随着新能源的高速发展,新能源渗透率上升对电力系统安全稳定运行提出了众多技术上、体制机制上的新挑战,电力发输配用系统的传统逻辑也迎来颠覆性变革。近日,中国工程院院士、国家电网有限公司一级顾问、国家能源集团电力领域首席科学家黄其励围绕能源生产消费利用场景的变化趋势、电力系统发展的新方向、氢能的角色定位和发展,系统阐述了关于新型电力系统建设的关键问题与破题路径。
电力发展成果丰硕 但仍任重而道远
黄其励表示,近年来,我国电力发展呈现出四大向好迹象:一是电力供应保障能力稳步增强,二是电力绿色低碳转型不断加速,三是电力技术创新水平持续提升,四是电力体制改革攻坚成效突出。
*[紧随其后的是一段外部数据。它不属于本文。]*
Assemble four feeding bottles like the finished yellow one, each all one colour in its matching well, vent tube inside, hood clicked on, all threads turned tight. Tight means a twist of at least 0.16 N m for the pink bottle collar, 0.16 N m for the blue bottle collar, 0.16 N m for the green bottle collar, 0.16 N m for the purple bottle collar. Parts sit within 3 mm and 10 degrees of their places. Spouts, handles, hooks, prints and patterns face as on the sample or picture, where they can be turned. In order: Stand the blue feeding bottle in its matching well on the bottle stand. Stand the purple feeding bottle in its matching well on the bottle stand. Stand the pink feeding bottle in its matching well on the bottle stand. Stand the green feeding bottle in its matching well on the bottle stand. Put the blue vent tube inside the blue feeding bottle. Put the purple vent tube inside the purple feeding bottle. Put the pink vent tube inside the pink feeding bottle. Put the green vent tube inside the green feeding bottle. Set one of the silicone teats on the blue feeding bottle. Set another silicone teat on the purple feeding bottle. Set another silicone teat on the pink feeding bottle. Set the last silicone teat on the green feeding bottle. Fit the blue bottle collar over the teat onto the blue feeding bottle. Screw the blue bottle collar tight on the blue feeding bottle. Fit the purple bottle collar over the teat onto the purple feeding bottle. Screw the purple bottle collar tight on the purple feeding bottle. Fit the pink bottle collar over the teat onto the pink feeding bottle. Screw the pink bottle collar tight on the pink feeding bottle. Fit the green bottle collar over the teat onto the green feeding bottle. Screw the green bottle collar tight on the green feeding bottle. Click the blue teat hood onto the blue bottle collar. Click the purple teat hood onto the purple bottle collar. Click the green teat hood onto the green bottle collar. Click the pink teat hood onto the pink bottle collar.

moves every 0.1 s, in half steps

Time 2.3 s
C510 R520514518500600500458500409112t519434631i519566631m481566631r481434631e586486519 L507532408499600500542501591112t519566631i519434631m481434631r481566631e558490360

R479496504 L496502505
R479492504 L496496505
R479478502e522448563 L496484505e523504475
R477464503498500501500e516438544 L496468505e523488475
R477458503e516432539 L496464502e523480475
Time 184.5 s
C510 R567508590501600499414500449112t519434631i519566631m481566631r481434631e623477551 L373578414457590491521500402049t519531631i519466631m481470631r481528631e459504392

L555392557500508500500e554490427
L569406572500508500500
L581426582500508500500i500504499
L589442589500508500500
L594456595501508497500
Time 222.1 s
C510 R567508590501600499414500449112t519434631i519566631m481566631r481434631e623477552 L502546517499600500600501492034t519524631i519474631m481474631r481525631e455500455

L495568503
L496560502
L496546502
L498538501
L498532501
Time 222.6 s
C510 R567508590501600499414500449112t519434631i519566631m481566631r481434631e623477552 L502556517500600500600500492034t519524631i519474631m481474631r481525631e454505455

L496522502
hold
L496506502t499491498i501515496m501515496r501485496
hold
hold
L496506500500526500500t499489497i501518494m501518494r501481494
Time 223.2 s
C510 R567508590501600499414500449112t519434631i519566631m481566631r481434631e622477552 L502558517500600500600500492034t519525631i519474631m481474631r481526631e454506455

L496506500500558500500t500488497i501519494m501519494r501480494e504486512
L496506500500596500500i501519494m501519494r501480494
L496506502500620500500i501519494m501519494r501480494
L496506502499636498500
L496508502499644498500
尽管成果丰硕,但黄其励也表示,与西方发达国家碳达峰碳中和窗口期较长不同,我国碳达峰碳中和时间短、任务重,我国还处在迈向第二个百年奋斗目标新征程中基本实现社会主义现代化的第一个阶段,经济发展与能源发展仍未脱钩,诸多系统性、“卡脖子”难题还有待攻克。
第一,新能源发展面临多重挑战。长期以来,我国电源结构以煤电为主,灵活调节电源不足,需加强灵活调节电源和储能设施建设,发挥负荷侧调节潜力,在新能源发电快速发展形势下,要提升电力系统的安全性、灵活性,以确保支撑能源电力低碳转型。尤其是西部、北部、西南部新能源集中开发、远距离大规模输送,对电网安全稳定运行提出更高要求,东中部分布式电源快速发展,需要进一步提升配电网智能化水平和承载能力。“过去我们电力装机主体是相对稳定、可调的煤电和水电,未来将转向以不稳定的新能源为主;过去是发输配用瞬时平衡的刚性平衡电网,未来将转向能源生产和消费双向转化的柔性多元电网;电网的结构形态也将从逐级升压逐级降压、单向潮流为主的传统电网,转向交直流混联、微电网、局部电网、用户可调负荷等兼具各种新负荷特性的综合性电网。”黄其励指出。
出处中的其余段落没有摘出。